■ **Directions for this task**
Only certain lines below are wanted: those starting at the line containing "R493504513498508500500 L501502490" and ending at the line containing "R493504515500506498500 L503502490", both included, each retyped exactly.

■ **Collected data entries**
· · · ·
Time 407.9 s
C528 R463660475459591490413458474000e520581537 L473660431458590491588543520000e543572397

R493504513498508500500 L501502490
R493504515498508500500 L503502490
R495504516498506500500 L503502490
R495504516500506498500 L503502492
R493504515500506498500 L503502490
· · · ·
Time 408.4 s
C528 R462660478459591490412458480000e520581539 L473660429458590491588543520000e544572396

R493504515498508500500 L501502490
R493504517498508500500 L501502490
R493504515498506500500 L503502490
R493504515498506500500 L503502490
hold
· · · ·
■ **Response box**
R493504513498508500500 L501502490
R493504515498508500500 L503502490
R495504516498506500500 L503502490
R495504516500506498500 L503502492
R493504515500506498500 L503502490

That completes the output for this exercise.